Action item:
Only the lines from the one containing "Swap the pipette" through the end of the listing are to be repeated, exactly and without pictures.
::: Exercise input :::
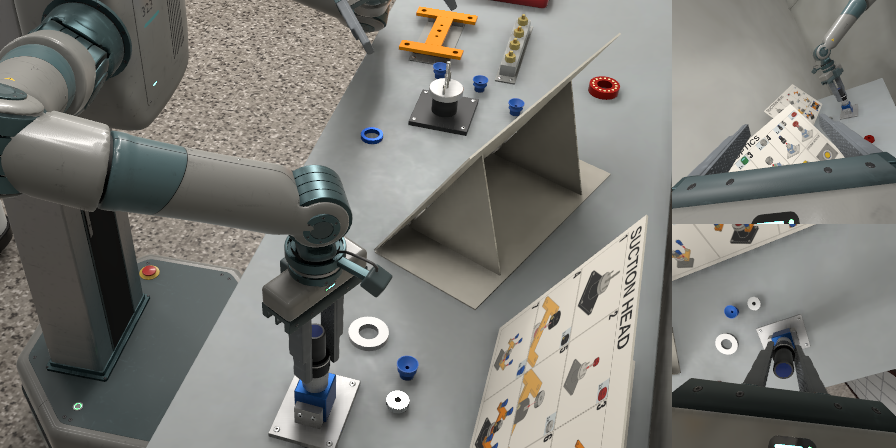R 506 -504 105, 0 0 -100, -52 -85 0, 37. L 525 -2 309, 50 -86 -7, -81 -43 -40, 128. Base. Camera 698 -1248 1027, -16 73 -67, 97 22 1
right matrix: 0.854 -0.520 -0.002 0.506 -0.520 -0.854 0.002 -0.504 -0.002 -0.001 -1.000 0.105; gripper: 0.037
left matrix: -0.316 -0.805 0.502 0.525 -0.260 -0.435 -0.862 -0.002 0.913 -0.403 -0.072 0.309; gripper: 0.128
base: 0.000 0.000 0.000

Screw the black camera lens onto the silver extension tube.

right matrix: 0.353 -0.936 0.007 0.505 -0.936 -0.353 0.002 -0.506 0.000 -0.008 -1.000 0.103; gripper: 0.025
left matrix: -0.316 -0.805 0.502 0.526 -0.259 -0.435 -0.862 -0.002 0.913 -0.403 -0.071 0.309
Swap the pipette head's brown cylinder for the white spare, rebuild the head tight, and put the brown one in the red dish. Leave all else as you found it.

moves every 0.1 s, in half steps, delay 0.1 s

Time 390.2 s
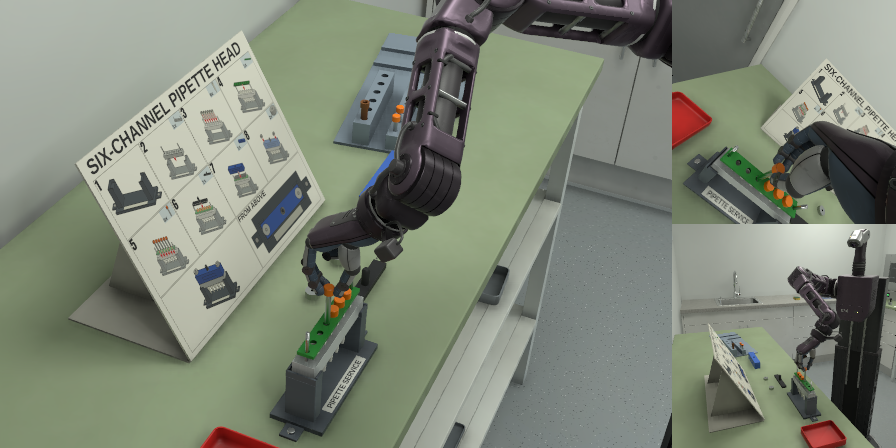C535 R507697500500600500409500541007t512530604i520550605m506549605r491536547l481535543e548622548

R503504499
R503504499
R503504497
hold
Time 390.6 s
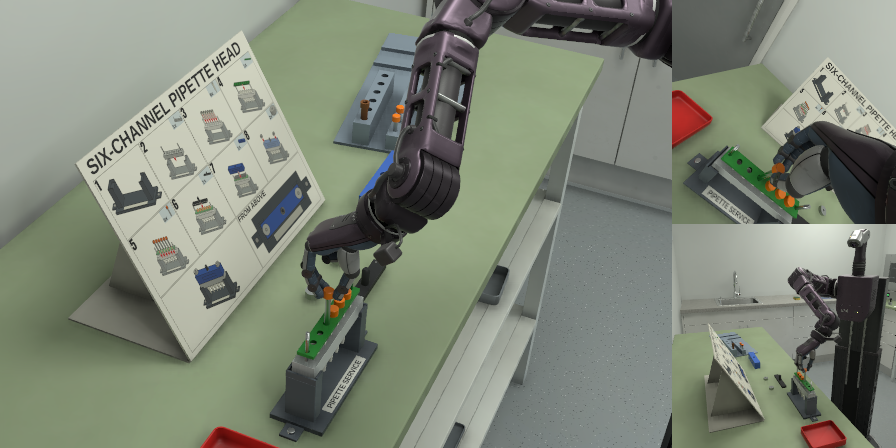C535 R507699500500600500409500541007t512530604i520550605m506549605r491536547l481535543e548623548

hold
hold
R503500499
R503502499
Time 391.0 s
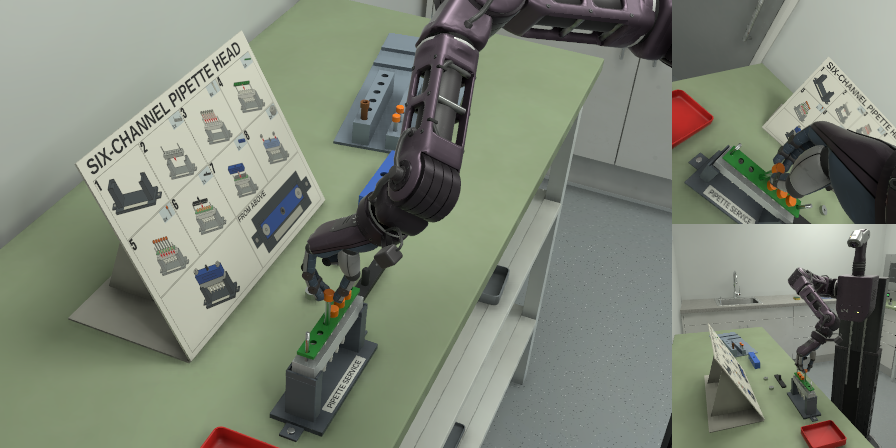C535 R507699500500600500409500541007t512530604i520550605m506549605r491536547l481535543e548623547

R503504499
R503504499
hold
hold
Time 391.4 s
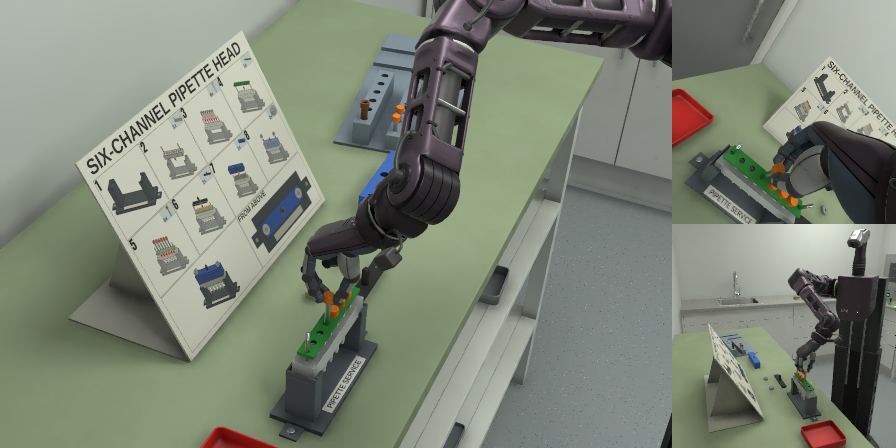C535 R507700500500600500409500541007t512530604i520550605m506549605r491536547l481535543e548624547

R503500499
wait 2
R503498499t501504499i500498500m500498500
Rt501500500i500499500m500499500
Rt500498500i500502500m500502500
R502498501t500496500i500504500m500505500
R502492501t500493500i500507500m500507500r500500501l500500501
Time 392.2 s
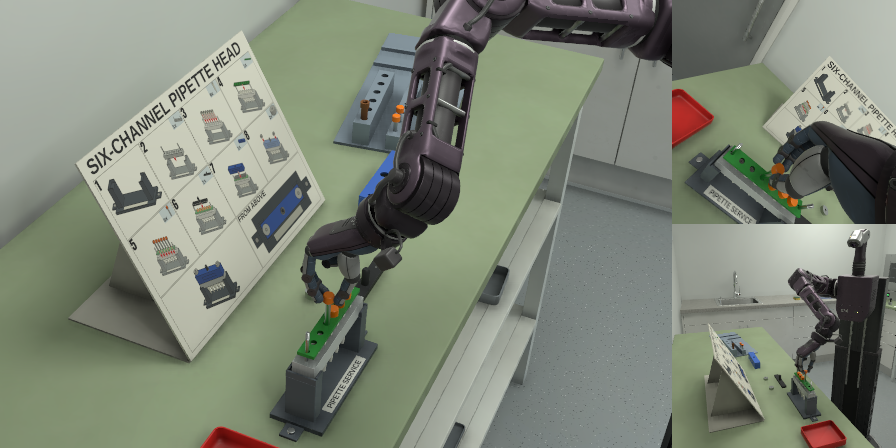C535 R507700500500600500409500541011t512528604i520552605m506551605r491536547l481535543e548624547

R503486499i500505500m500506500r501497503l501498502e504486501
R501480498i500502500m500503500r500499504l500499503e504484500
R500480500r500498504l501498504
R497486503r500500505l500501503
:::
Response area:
Swap the pipette head's brown cylinder for the white spare, rebuild the head tight, and put the brown one in the red dish. Leave all else as you found it.

moves every 0.1 s, in half steps, delay 0.1 s

Time 390.2 s
C535 R507697500500600500409500541007t512530604i520550605m506549605r491536547l481535543e548622548

R503504499
R503504499
R503504497
hold
Time 390.6 s
C535 R507699500500600500409500541007t512530604i520550605m506549605r491536547l481535543e548623548

hold
hold
R503500499
R503502499
Time 391.0 s
C535 R507699500500600500409500541007t512530604i520550605m506549605r491536547l481535543e548623547

R503504499
R503504499
hold
hold
Time 391.4 s
C535 R507700500500600500409500541007t512530604i520550605m506549605r491536547l481535543e548624547

R503500499
wait 2
R503498499t501504499i500498500m500498500
Rt501500500i500499500m500499500
Rt500498500i500502500m500502500
R502498501t500496500i500504500m500505500
R502492501t500493500i500507500m500507500r500500501l500500501
Time 392.2 s
C535 R507700500500600500409500541011t512528604i520552605m506551605r491536547l481535543e548624547

R503486499i500505500m500506500r501497503l501498502e504486501
R501480498i500502500m500503500r500499504l500499503e504484500
R500480500r500498504l501498504
R497486503r500500505l500501503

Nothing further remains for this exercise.